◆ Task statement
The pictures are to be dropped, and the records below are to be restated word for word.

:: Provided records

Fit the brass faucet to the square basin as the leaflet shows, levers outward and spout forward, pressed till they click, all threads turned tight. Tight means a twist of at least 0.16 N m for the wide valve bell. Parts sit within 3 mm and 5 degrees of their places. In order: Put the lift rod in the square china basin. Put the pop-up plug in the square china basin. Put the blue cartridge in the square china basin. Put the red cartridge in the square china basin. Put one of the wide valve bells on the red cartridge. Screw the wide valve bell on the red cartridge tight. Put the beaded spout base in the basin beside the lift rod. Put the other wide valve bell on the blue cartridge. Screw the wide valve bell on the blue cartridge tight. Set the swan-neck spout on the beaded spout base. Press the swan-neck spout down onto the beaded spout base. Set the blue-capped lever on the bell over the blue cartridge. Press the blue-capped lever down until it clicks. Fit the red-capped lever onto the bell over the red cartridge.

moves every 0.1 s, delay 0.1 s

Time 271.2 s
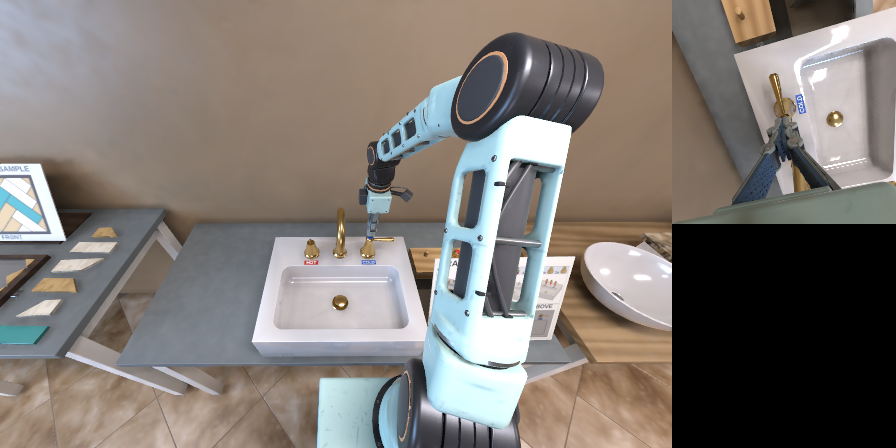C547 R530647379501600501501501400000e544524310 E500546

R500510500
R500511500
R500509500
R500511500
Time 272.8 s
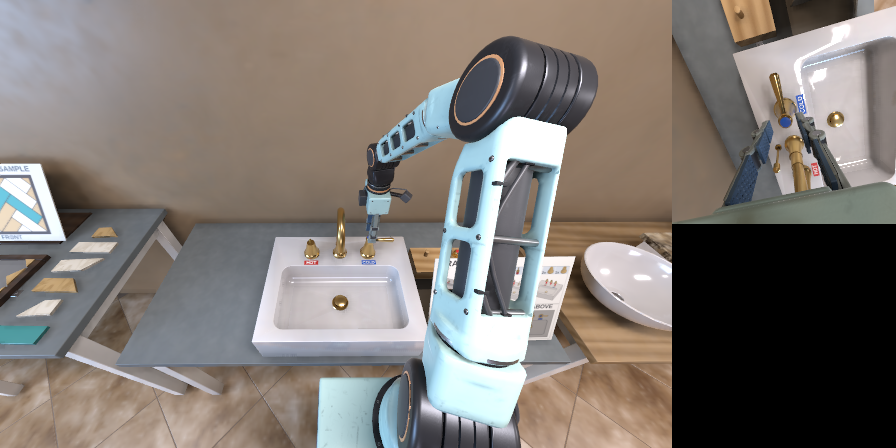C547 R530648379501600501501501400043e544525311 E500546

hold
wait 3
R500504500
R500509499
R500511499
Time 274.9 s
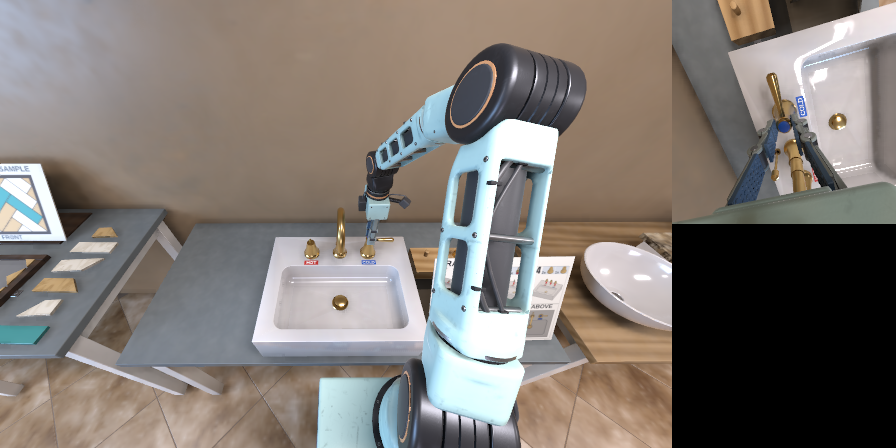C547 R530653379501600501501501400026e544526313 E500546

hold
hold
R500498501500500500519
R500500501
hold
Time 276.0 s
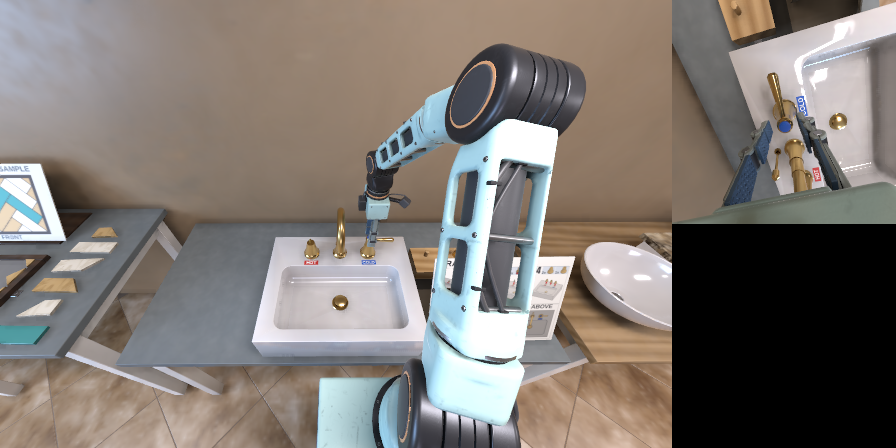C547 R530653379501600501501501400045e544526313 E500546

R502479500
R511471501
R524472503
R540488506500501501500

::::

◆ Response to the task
Fit the brass faucet to the square basin as the leaflet shows, levers outward and spout forward, pressed till they click, all threads turned tight. Tight means a twist of at least 0.16 N m for the wide valve bell. Parts sit within 3 mm and 5 degrees of their places. In order: Put the lift rod in the square china basin. Put the pop-up plug in the square china basin. Put the blue cartridge in the square china basin. Put the red cartridge in the square china basin. Put one of the wide valve bells on the red cartridge. Screw the wide valve bell on the red cartridge tight. Put the beaded spout base in the basin beside the lift rod. Put the other wide valve bell on the blue cartridge. Screw the wide valve bell on the blue cartridge tight. Set the swan-neck spout on the beaded spout base. Press the swan-neck spout down onto the beaded spout base. Set the blue-capped lever on the bell over the blue cartridge. Press the blue-capped lever down until it clicks. Fit the red-capped lever onto the bell over the red cartridge.

moves every 0.1 s, delay 0.1 s

Time 271.2 s
C547 R530647379501600501501501400000e544524310 E500546

R500510500
R500511500
R500509500
R500511500
Time 272.8 s
C547 R530648379501600501501501400043e544525311 E500546

hold
wait 3
R500504500
R500509499
R500511499
Time 274.9 s
C547 R530653379501600501501501400026e544526313 E500546

hold
hold
R500498501500500500519
R500500501
hold
Time 276.0 s
C547 R530653379501600501501501400045e544526313 E500546

R502479500
R511471501
R524472503
R540488506500501501500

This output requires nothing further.